The Receiver proposes to return the Private Equity investment to the account holder of the investment. The holder can then decide for itself whether to sell or hold for a better day. The Receiver proposes to reduce the cash allocation to that holder by the amount of the private equity returned. The amount will be the cost of the private equity investment, an amount which might or might not reflect the value of the investment at the time it is returned. The passage of time will probably inure to the benefit of some of the holders of these investments.

Those who hold illiquid assets do not disagree with the idea of in-kind distribution, they just assert a right to have the investments without diminution of their share of the cash. But, allowing a private equity holder to take both the investment and the cash is, on its face, a distribution of an unfair share of assets to at least some who hold private equity. They will likely receive more than others of the same class.*fn7

I approve the proposal to return private equity investments in kind and deduct the cost of the investment from the account holder's share of the cash distribution.

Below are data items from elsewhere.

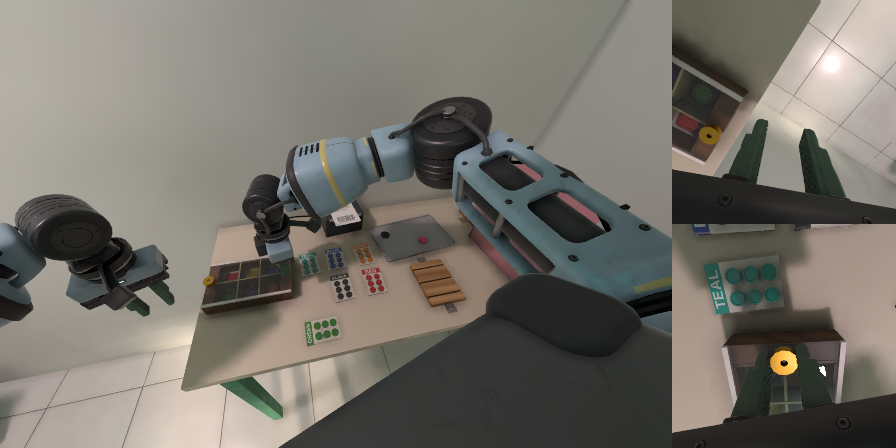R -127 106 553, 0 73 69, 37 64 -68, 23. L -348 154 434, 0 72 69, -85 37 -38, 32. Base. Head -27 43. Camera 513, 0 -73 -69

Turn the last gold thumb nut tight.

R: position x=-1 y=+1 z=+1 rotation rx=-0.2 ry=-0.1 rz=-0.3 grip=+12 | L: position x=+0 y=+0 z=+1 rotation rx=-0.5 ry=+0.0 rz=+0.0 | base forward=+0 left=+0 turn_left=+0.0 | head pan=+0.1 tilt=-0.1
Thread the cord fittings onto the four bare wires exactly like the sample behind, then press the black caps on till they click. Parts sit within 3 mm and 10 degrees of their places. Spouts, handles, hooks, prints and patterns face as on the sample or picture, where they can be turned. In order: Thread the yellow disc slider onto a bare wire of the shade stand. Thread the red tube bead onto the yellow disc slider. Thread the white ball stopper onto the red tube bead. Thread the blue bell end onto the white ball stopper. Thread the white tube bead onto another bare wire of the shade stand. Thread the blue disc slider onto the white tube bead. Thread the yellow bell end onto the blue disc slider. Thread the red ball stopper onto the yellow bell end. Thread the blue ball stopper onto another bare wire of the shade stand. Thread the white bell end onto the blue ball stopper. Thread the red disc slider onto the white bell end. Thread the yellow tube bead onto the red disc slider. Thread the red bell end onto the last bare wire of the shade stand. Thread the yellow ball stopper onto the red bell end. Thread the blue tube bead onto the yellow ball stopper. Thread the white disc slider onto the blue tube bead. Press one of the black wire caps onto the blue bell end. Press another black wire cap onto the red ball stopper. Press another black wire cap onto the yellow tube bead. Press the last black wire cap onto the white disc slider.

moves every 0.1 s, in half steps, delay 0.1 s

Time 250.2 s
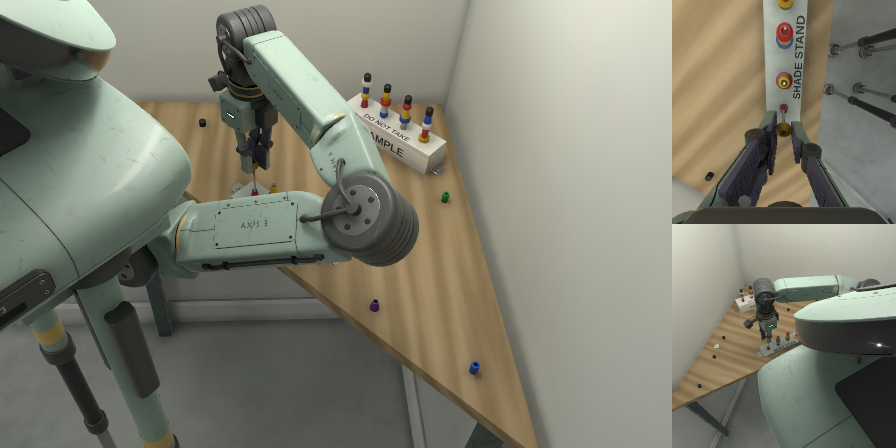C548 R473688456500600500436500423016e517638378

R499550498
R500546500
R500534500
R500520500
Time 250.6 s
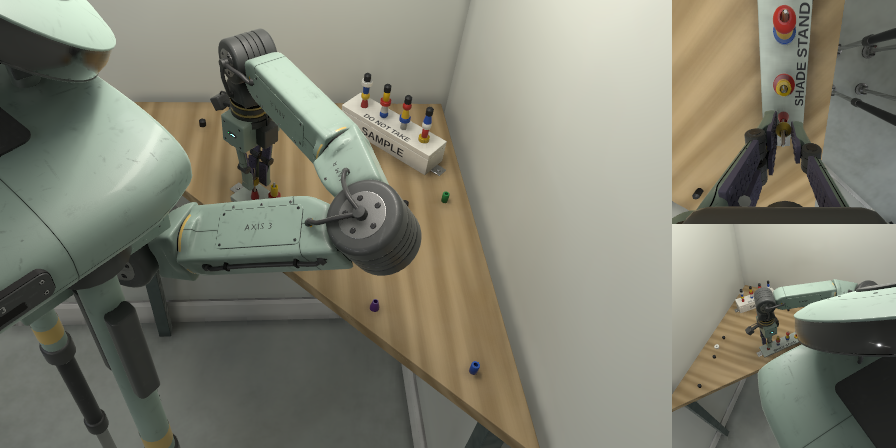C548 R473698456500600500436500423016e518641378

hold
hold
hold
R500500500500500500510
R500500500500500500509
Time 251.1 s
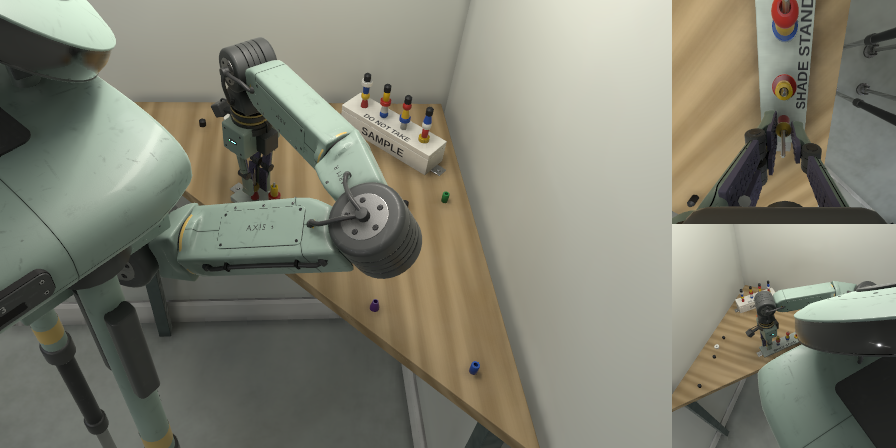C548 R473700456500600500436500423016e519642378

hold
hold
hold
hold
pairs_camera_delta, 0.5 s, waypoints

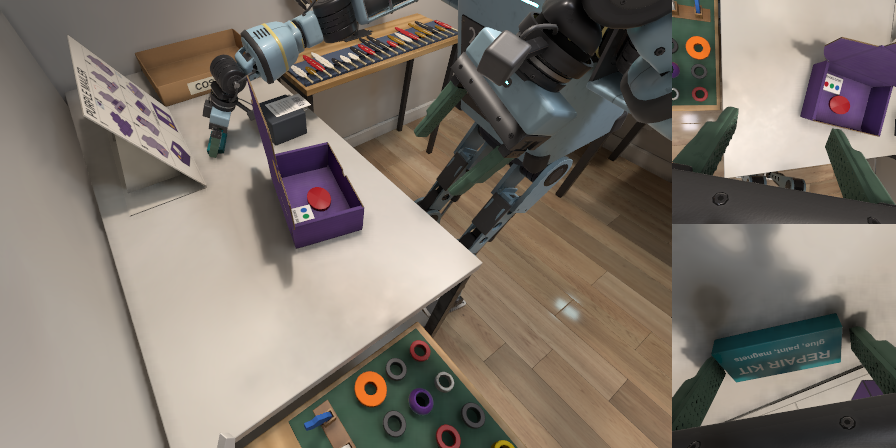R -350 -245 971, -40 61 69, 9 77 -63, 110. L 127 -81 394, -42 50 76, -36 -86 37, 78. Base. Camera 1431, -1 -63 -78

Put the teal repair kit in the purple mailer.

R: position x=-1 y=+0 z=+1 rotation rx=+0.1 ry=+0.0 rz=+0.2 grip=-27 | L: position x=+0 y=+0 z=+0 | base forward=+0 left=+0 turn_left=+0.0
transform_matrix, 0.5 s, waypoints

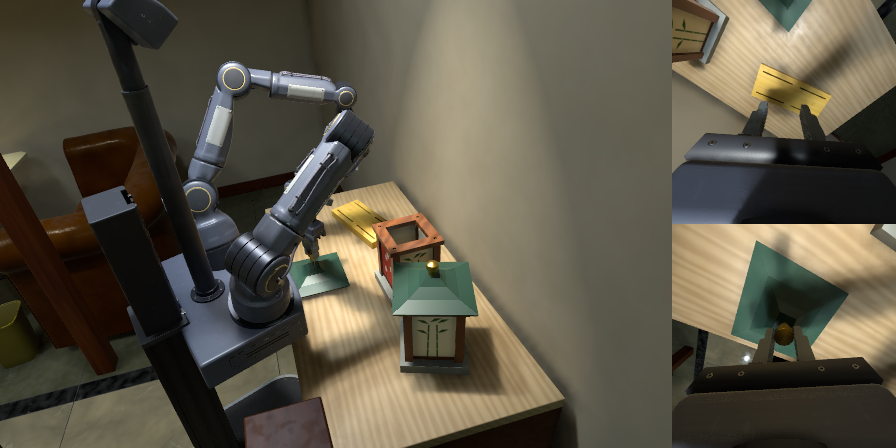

In this case, John Lohmeier and Rebecca Townsend, the primary operators of Enterprise, object to their exclusion from those who can claim a share of the distribution. Their objections are weightless. Each have entered into consent decrees and agreements to preclude themselves from arguing that, in the case before this court, they did not violate federal security laws as alleged in the complaint charging fraud. According to the Receiver, there is evidence, uncontested here, that both objectors violated state laws, gave false reports to clients, and performed other bad acts including the failure to cooperate meaningfully with the Receiver's investigation. It is difficult to find cases in which business officers like Lohmeier and Townsend took a share of a Receiver's distribution, and it will not occur in this case. They are not innocent victims of Enterprise's actions.

C. The Hold Back

The Receiver seeks to hold back about $1 million to fund distribution, to fund further litigation if any, and to investigate the possibility that other entities may share responsibility for the Enterprise losses due to their own conduct and to pursue such claims if they exist. All of these actions provide some benefit to the clients of Enterprise and may result in additional recovery. Whatever part of the hold back remains unused will be distributed to the clients in accordance with the plan of allocation approved by this court.

The practice of holding back is common in these situations. The amount is within the realm of reason, I think, at the center point of the reasonable range. It is enough to allow for efficient distribution of funds, to defend (or confess error with respect to) the order of this court, if necessary, and to investigate claims against others. It is not so large as to encourage the Receiver to pursue inappropriate claims which the Receiver correctly defines as litigation which "is not viable, unlikely to merit the cost associated with pursuit of the claim or . . . duplicative of any action that may be brought by government agencies or private litigants."

There are other minor objections to the plan based on the Receiver's conduct. I overrule them.*fn8

II. Conclusion

The process by which the Receiver vetted the details of the proposed plan has, by virtue of objection and information provided, resulted in a number of specific revisions to the Final Plan of Allocation. These were listed in a separate exhibit submitted with the papers for the hearing on the final plan. Eleven client accounts were reclassified for various reasons and securities valuations were updated. Some adjustments were made for a few unique accounts. A cash deposit received by Enterprise after I entered a freeze order was returned to the client. Transactions for two accounts to acquire privately held stock that were in progress when the freeze order was entered were completed, and the assets are treated in the same manner as Private Equities.

The Final Plan of Allocation presented by the Receiver is approved.